Talking to Crazy
Many times, in my various careers I have been in situations with individuals where I did not know how to respond in a constructive way. Generally, it is because they, whomever they are, is acting crazy or saying crazy shit. Not crazy like mentally ill, rather crazy as in being irrational. How did I deal with them? Well, when it was a superior I had to deal with it or quit. When it was a client, I typically had to deal with it or get new clients. What if it was a coworker? Well, then you can talk about them with the other coworkers. Generally, it is just a bitch session about how the person is ridiculous or completely irrational. We all stand around the water cooler and trade stories about how this or that person is crazy.
There must be a better way than putting up with, bitching about, or leaving the relationship (i.e. getting a new job). Mark Goulston has an intriguingly titled book called “Talking to Crazy, How to Deal with the Irrational and Impossible People in Your Life.” I just wish I would have had this book a long time ago. It would have helped me out of many sticky situations.
His advice? You have to come to understand your crazy and then their crazy in order to respond to it in a constructive manner. You should do stuff like, listen. No, actually listen, not pretending to listen, which is what most of us do most of the time. Once you understand where they are coming from you can meet them at that crazy place and bring them back to the rational world.

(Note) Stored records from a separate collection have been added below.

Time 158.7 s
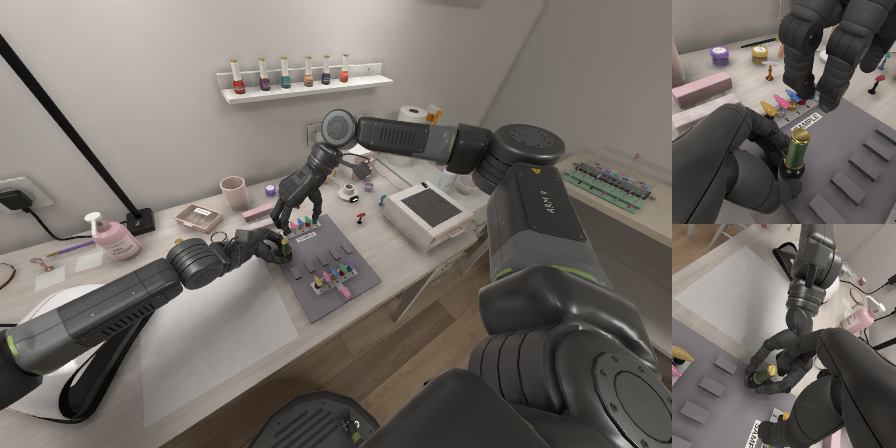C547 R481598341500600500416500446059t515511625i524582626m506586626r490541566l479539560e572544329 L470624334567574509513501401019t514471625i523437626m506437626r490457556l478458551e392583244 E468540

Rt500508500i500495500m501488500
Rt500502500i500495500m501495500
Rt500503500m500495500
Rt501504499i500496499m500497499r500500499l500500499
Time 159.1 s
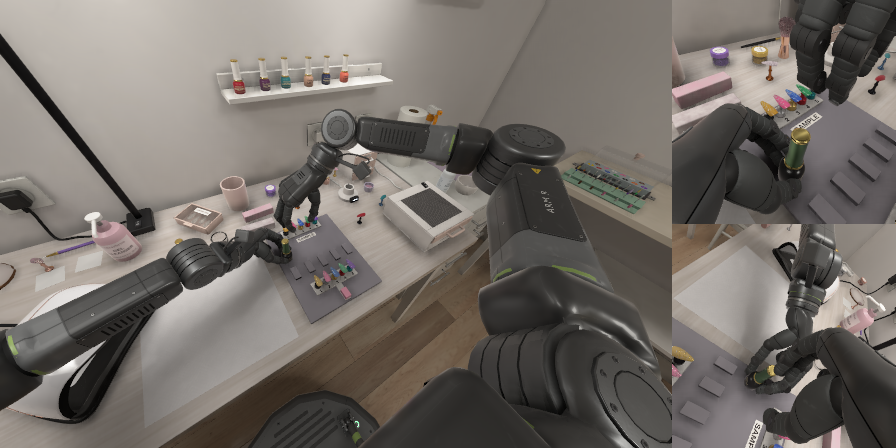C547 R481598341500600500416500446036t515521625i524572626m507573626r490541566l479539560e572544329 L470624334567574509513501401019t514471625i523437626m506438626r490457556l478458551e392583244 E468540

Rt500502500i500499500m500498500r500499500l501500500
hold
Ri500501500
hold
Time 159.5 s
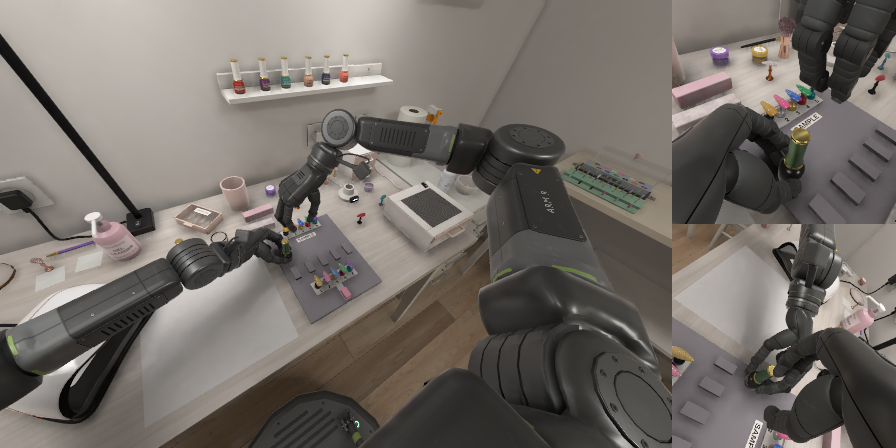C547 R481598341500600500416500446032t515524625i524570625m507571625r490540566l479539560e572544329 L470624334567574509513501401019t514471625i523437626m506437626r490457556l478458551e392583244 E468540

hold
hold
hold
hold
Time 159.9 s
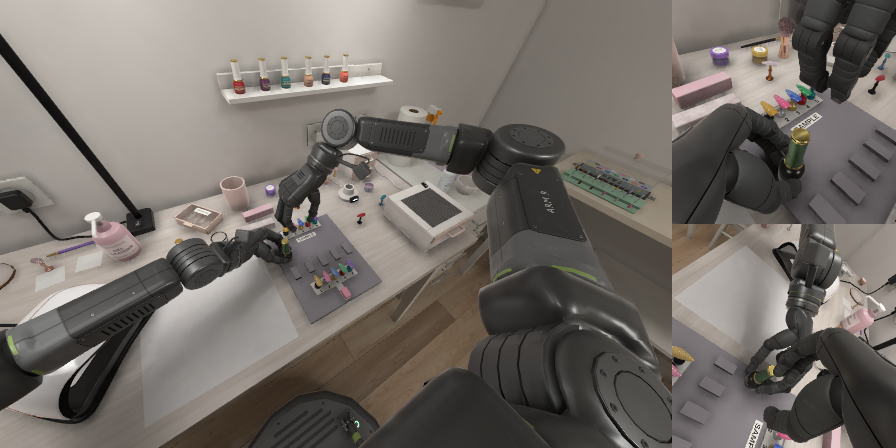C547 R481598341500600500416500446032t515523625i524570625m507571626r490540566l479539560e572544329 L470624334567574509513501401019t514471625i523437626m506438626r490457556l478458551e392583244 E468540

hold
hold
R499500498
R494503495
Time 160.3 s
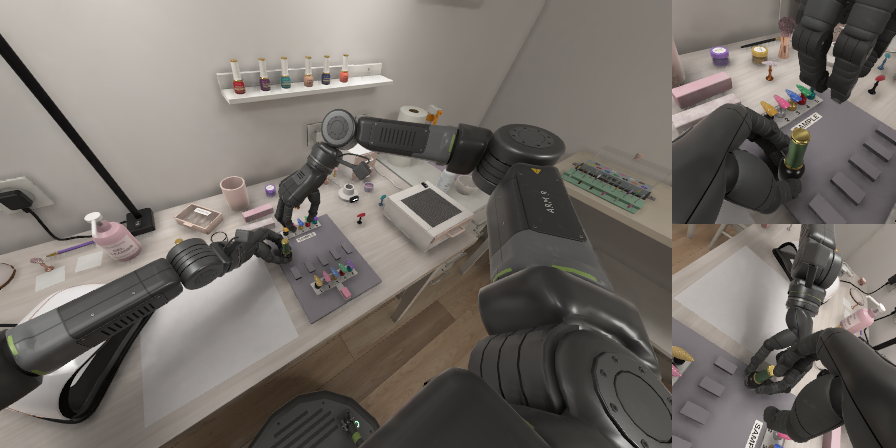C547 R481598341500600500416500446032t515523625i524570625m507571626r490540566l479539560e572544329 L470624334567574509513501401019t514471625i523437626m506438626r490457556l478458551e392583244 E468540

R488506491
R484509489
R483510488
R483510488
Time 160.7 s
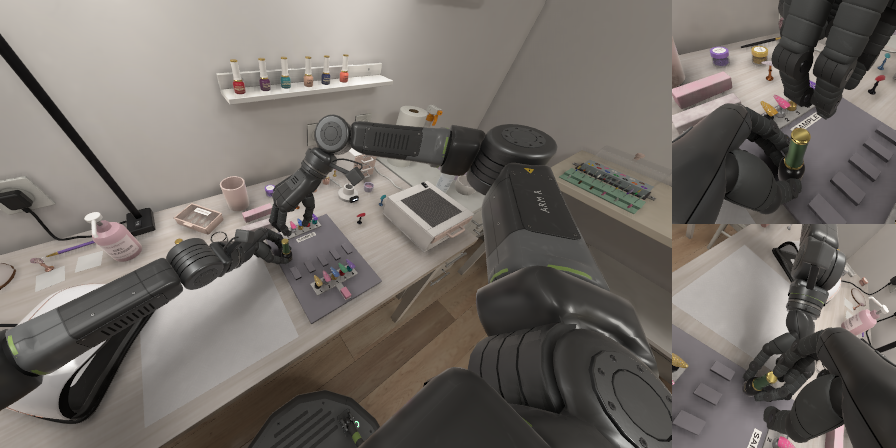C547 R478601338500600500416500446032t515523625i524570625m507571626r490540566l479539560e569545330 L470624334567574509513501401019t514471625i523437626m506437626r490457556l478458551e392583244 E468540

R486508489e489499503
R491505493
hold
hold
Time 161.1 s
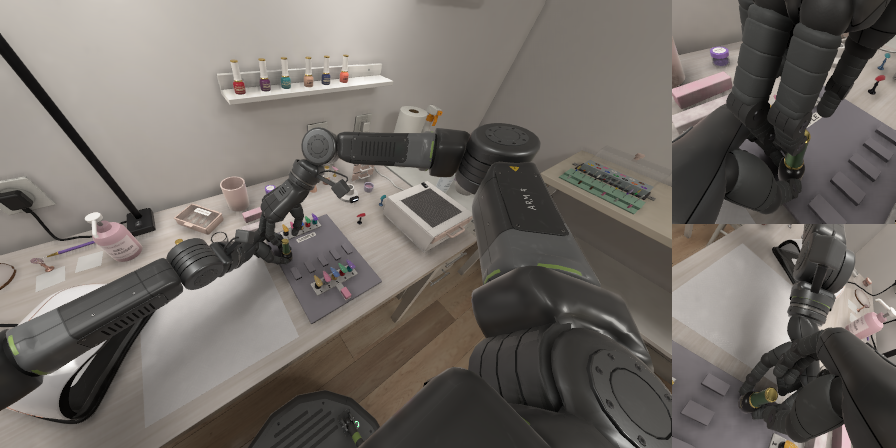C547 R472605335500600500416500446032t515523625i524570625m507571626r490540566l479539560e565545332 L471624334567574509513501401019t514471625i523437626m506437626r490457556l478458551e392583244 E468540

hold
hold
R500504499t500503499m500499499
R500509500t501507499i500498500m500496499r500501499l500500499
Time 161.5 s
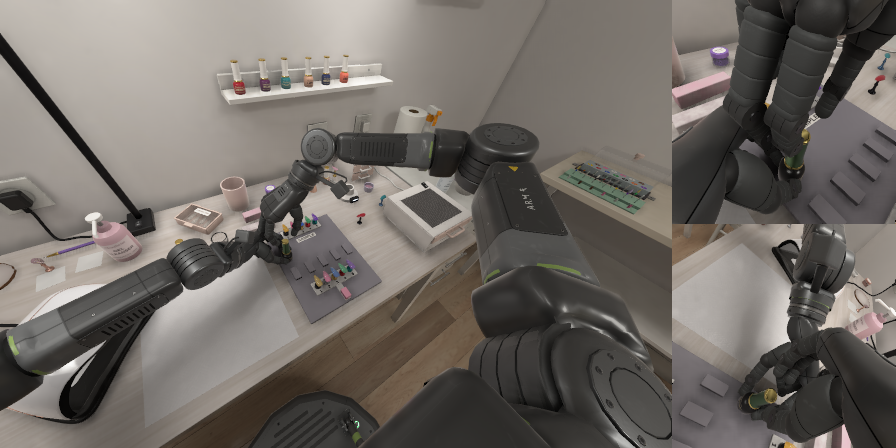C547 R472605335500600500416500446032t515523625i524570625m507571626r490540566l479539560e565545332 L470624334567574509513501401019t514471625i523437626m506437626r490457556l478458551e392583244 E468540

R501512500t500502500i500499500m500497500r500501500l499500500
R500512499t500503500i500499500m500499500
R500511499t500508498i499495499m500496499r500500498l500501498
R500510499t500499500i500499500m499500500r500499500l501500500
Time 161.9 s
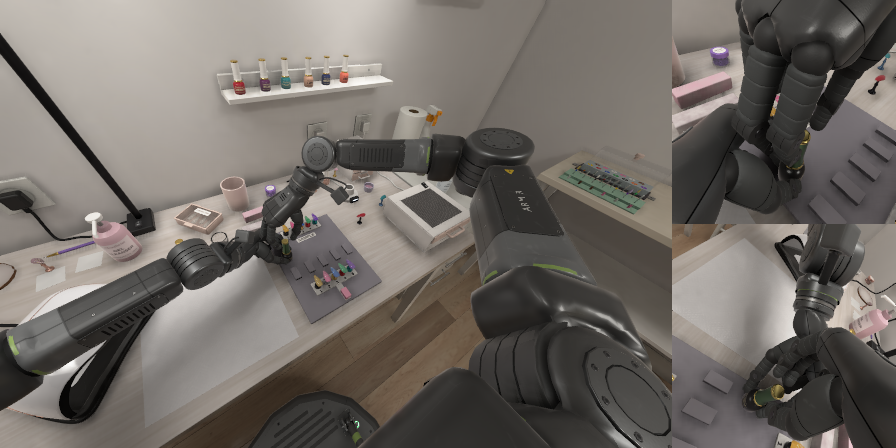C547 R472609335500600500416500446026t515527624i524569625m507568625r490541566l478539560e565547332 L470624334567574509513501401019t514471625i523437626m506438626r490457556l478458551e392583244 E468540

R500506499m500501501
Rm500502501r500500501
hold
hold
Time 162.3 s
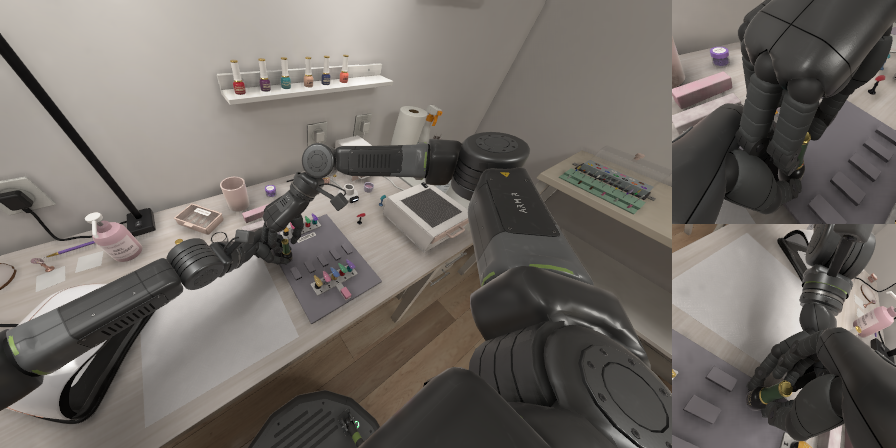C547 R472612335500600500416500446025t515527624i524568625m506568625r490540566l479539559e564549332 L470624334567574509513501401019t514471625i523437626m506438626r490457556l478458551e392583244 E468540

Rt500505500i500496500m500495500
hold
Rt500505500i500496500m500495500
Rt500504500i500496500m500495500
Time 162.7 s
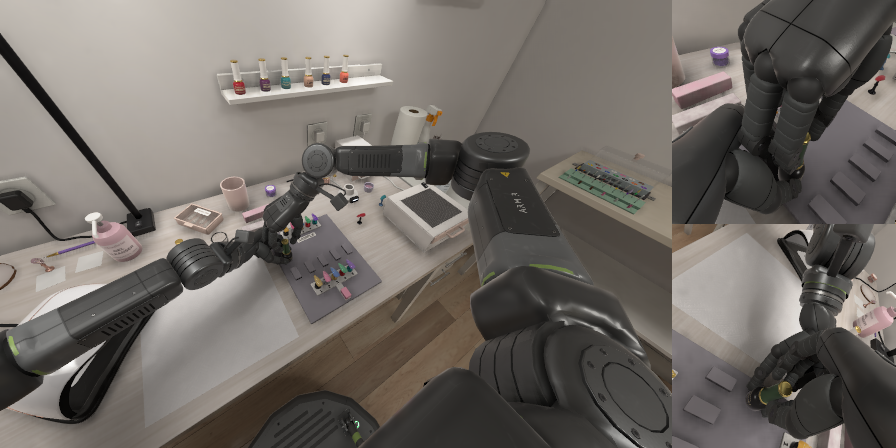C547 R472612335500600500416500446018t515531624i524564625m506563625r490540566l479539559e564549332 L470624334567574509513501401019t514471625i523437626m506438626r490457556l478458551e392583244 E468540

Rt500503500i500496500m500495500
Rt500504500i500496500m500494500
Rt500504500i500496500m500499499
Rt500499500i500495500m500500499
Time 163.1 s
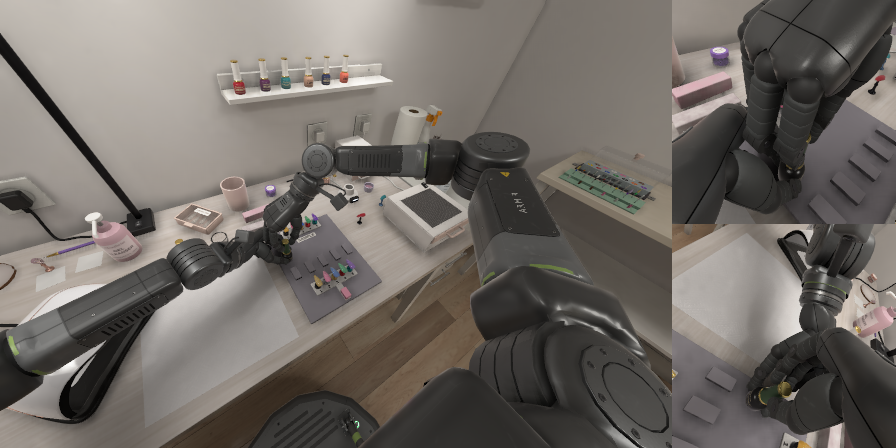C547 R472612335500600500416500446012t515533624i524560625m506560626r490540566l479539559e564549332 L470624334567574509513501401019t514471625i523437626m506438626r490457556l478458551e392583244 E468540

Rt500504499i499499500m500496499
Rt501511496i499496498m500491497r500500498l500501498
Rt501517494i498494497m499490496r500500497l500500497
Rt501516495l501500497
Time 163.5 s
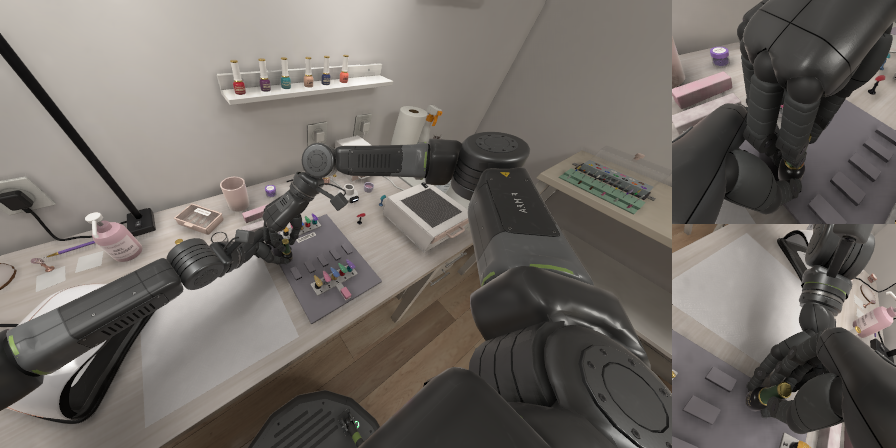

Well, that sounds easier than it is. The book is full of practical examples and advice on how to deal with different types of crazy.
The books worth comes from the fact that it not only can be applied to your work life but that it applies to every relationship you have. He covers how to talk to teenagers and how to deal with people that have actual mental illnesses. Help for every relationship you have. At some point in time everyone is a little irrational. I put this on my “must read” list for career advice.
Have you read the book? Tell me what you think.